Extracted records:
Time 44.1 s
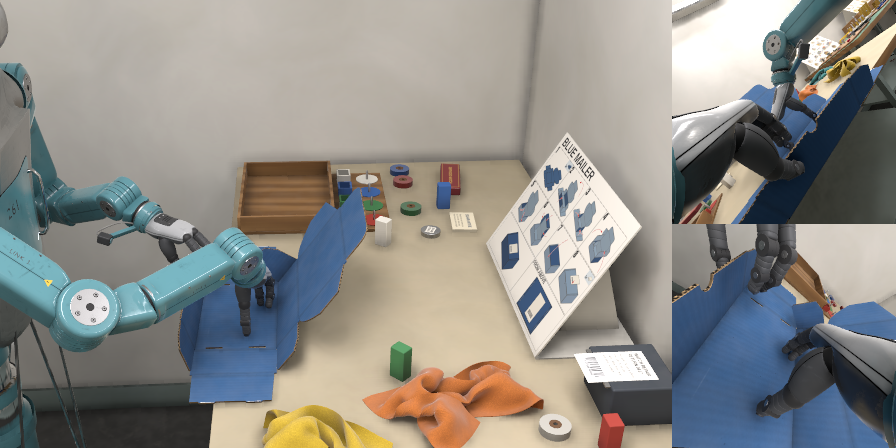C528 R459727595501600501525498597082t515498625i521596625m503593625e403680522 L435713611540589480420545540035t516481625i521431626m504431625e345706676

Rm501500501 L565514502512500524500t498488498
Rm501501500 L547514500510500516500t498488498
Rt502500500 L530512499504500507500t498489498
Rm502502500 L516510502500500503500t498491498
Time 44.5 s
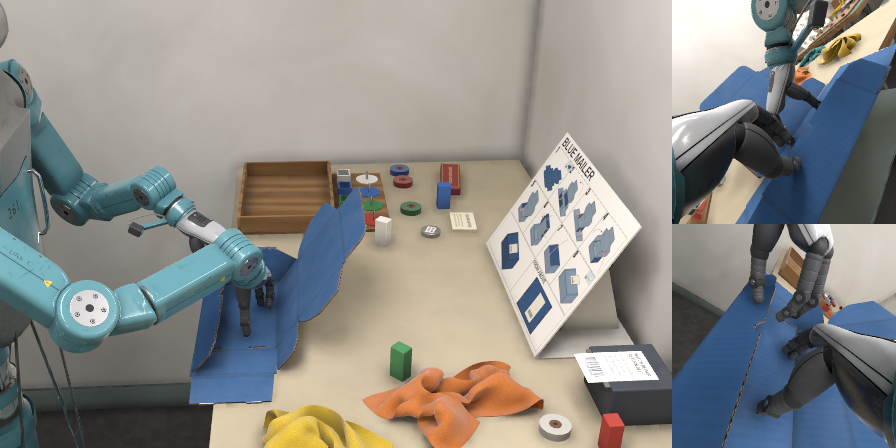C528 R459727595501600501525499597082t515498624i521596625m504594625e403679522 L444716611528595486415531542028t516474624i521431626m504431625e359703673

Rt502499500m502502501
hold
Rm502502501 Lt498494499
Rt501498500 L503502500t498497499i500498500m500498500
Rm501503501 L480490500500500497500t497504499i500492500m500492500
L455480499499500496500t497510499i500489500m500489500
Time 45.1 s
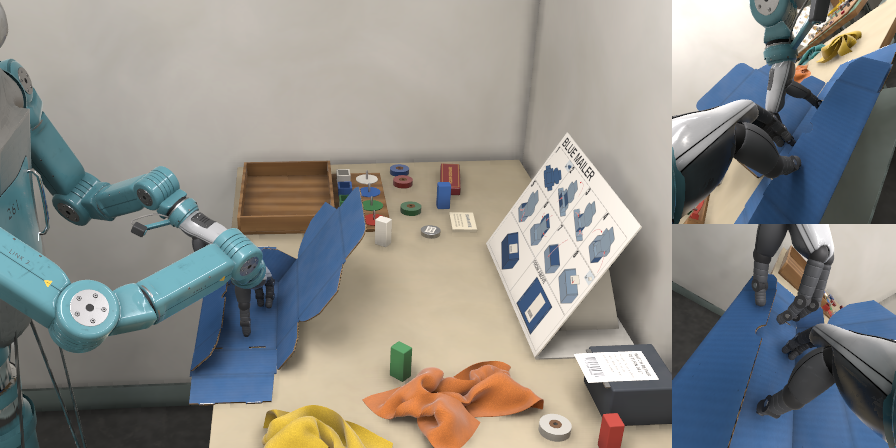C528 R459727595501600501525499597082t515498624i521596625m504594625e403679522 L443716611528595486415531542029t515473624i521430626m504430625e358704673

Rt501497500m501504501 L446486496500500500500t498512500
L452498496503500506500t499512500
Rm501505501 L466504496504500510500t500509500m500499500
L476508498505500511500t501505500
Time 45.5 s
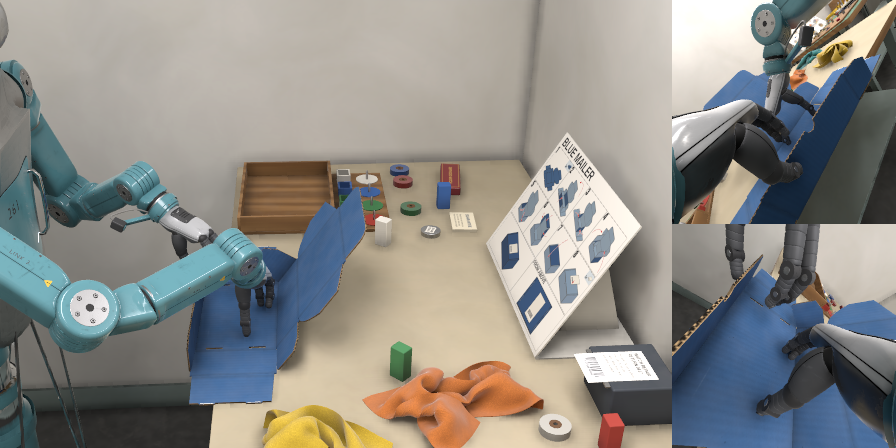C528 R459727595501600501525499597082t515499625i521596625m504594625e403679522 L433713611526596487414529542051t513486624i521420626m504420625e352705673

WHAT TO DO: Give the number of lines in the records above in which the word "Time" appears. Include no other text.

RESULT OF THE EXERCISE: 4